Dewan Pers: Pentingnya Integritas Pers Hadapi Kontestasi Politik

Anggota Dewan Pers Yadi Hendriana dalam sesi diskusi virtual 'Refleksi Akhir Tahun 2022  Ikatan Jurnalis Televisi Indonesia (IJTI) secara daring. Anggota Dewan Pers Yadi Hendriana dalam sesi diskusi virtual 'Refleksi Akhir Tahun 2022 Ikatan Jurnalis Televisi Indonesia (IJTI) secara daring.

Detakbanten.com, JAKARTA - Anggota Dewan Pers Yadi Hendriana menyebut perlunya integritas pers menghadapi tahun politik. Integritas itu bisa diimplementasi dengan terus menjunjung tinggi kode etik jurnalistik dan regulasi yang ada.

"Pentingnya menjaga integritas pers menghadapi kontestasi politik. Bagaimana kualitas pers menghadapi intervensi itu, ya karena tak semua awak pers di kita profesional," ujar Yadi, dalam Refleksi Akhir Tahun 2022 Ikatan Jurnalis Televisi Indonesia (IJTI) secara daring, Selasa (27/12/2022).

Diakui Yadi, kualitas profesional itu menjunjung tinggi kode etik dan regulasi yang ada di Dewan Pers. “Ini sesuai prinsip-prinsip jurnalisme yang bertanggung jawab," katanya.

Pihaknya turut menyinggung terkait jurnalisme positif dalam kontestasi politik. Di antaranya, harus mampu memberi pilihan kepada publik, sehingga masyarakat bisa memilih pilihan politik secara tepat.
"Itu fungsi dari jurnalisme. Artinya, jurnalisme nggak melulu memberitakan fakta-fakta yang ada tanpa ada maksud, tapi maksud publik seperti apa," tukasnya.

Ia juga seraya membahas KUHP yang disahkan 6 Desember 2022 lalu. Menurutnya, ada 19 pasal dari beberapa kluster berpotensi merobek kebebasan pers.

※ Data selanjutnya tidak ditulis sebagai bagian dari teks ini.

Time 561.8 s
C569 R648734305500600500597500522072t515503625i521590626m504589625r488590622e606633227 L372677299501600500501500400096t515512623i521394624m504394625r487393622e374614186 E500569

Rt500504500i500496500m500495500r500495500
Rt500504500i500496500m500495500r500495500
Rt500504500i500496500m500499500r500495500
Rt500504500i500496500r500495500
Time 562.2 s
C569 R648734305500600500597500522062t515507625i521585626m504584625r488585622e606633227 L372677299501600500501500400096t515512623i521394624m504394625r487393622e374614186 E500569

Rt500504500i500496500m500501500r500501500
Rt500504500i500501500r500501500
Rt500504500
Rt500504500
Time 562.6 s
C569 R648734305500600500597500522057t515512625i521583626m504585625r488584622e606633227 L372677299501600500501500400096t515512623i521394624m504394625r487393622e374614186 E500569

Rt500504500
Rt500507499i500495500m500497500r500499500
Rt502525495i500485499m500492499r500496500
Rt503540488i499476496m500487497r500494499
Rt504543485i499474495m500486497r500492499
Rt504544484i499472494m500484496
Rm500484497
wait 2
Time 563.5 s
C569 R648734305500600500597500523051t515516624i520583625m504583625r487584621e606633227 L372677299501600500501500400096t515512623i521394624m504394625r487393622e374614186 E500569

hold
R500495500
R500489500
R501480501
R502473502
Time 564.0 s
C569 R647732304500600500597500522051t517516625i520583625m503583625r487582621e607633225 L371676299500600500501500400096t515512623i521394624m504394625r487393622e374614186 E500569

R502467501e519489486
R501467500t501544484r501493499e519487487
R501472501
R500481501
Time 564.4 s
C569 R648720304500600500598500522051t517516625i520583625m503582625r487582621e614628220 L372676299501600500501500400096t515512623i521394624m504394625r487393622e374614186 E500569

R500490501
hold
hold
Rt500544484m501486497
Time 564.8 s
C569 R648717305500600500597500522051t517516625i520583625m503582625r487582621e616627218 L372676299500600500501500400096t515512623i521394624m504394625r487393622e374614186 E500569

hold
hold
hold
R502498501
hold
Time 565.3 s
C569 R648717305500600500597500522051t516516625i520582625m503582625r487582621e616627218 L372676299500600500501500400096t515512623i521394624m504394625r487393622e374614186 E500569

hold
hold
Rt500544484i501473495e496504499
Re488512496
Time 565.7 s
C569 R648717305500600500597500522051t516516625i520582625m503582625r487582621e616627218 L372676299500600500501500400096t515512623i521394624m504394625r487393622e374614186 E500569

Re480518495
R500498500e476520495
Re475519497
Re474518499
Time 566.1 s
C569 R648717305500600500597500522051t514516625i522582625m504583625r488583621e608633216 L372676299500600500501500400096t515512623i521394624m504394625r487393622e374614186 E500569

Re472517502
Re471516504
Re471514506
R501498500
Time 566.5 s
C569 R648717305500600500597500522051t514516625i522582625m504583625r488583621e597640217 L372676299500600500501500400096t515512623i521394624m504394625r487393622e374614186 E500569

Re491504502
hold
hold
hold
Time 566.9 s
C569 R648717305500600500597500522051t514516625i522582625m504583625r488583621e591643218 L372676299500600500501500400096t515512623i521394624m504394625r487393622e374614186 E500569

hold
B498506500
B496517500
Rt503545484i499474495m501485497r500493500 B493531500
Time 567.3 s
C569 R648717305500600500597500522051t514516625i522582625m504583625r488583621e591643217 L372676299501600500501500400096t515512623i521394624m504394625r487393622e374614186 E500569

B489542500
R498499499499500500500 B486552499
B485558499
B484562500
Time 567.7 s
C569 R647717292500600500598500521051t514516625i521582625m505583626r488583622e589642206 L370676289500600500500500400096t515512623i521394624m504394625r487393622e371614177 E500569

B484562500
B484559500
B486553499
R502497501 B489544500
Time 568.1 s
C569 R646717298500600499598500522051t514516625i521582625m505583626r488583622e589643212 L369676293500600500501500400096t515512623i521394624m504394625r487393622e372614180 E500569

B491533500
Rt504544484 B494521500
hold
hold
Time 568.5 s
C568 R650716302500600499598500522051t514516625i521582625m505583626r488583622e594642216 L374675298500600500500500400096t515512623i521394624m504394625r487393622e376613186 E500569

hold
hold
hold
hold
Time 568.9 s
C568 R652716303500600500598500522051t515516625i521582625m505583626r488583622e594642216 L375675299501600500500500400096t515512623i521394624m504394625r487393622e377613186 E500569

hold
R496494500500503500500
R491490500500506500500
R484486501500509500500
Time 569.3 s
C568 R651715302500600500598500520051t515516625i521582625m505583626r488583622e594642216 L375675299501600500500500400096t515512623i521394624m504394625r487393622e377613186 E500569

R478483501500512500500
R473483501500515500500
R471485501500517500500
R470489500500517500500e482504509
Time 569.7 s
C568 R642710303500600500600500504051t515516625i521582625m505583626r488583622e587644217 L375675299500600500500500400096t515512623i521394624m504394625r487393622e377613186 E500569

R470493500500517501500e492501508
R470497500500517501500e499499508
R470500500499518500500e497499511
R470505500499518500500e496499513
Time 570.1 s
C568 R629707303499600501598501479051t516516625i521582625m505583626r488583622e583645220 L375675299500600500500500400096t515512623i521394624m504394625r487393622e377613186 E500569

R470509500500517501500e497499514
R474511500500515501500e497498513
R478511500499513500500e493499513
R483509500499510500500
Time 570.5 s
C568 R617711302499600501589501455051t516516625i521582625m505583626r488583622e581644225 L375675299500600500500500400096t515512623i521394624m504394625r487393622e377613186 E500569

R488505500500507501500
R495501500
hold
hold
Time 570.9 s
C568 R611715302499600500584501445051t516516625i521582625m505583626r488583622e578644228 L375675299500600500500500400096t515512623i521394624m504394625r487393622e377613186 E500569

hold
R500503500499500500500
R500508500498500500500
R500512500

Yadi, bersama anggota Dewan Pers lain, telah menguji beberapa pasal itu dengan sejumlah lembaga. Mulai dari Kejaksaan Agung, kepolisian, dan Mahkamah Agung. Hasilnya, KUHP yang disahkan berpotensi mengkriminalkan jurnalis.

"Pasal itu bisa dimainkan. Kita khawatir, justru ini bagaimana tantangan kita harus betul-betul membuat pemerintah yakin bahwa di 19 pasal itu mengganggu kebebasan pers," ungkapnya.

Lantas, ia menganalogikan sebuah media membuat karikatur kepala negara. Ini sebagai wujud kritik terhadap pemerintah. Tetapi, di KUHP baru itu, diduga sebagai wujud penghinaan terhadap kepala negara.